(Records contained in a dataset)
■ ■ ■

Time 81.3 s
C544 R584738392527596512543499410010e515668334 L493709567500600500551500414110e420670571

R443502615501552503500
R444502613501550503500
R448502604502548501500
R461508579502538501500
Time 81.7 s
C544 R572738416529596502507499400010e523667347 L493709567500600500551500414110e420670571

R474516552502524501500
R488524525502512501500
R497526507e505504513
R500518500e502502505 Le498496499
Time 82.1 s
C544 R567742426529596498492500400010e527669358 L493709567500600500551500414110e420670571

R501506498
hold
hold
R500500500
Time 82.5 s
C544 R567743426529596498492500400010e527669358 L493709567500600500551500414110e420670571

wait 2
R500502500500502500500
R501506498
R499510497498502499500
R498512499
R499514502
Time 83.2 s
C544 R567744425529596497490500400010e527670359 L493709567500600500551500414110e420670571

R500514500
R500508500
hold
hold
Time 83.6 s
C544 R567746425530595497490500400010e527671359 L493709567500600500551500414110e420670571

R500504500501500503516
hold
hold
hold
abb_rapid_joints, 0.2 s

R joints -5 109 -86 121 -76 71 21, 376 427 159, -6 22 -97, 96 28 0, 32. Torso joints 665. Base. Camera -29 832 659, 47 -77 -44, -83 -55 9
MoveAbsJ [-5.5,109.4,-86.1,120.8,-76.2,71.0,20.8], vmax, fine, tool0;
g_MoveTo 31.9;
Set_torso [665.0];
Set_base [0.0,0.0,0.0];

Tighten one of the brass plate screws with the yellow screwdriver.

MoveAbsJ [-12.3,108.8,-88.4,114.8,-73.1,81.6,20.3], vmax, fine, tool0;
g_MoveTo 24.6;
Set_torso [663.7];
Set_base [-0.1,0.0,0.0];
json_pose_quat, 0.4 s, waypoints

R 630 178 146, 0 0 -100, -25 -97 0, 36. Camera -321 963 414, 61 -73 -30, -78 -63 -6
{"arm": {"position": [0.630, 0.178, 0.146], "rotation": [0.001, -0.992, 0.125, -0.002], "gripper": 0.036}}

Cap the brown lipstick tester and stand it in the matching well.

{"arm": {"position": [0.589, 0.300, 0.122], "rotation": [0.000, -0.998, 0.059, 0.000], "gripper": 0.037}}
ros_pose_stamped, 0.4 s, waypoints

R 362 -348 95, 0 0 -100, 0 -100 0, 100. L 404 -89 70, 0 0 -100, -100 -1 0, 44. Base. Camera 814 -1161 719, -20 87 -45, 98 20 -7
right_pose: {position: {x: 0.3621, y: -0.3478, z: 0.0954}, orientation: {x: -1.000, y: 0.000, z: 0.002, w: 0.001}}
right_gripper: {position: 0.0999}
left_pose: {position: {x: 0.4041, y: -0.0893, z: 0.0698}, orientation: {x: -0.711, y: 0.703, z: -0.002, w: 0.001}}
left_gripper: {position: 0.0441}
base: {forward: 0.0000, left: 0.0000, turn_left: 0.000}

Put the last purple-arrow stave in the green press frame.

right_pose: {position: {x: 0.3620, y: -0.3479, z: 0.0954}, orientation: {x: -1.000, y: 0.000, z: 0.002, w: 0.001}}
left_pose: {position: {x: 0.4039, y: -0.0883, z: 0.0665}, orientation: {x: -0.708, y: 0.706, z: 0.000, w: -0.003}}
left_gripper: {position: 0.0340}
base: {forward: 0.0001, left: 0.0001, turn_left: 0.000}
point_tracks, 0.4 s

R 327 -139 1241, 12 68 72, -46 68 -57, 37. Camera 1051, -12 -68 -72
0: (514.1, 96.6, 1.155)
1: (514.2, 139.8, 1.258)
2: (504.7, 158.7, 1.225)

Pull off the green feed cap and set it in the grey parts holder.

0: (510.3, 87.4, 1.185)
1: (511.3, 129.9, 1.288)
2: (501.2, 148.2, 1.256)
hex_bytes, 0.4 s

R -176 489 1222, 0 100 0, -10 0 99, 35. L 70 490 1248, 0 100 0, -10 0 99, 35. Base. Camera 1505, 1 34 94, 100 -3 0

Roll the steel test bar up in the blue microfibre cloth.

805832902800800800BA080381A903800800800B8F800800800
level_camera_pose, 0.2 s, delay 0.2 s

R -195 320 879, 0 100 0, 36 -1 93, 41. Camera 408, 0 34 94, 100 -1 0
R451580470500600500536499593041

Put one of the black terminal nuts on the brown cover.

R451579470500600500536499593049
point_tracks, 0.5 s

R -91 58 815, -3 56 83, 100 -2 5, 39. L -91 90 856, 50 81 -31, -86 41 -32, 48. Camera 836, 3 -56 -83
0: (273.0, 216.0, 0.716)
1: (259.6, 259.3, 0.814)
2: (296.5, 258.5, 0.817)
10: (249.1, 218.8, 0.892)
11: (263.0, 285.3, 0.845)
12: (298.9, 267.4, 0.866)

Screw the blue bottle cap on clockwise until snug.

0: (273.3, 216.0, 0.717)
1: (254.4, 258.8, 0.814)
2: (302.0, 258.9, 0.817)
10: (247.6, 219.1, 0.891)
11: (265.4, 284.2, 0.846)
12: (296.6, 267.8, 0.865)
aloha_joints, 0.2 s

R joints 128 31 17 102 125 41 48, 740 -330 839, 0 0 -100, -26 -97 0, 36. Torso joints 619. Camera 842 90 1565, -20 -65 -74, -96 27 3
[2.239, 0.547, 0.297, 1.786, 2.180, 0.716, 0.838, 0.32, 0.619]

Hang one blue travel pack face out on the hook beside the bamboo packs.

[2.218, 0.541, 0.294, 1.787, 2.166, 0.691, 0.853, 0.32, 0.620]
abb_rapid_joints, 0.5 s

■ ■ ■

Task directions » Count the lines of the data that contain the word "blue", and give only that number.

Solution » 3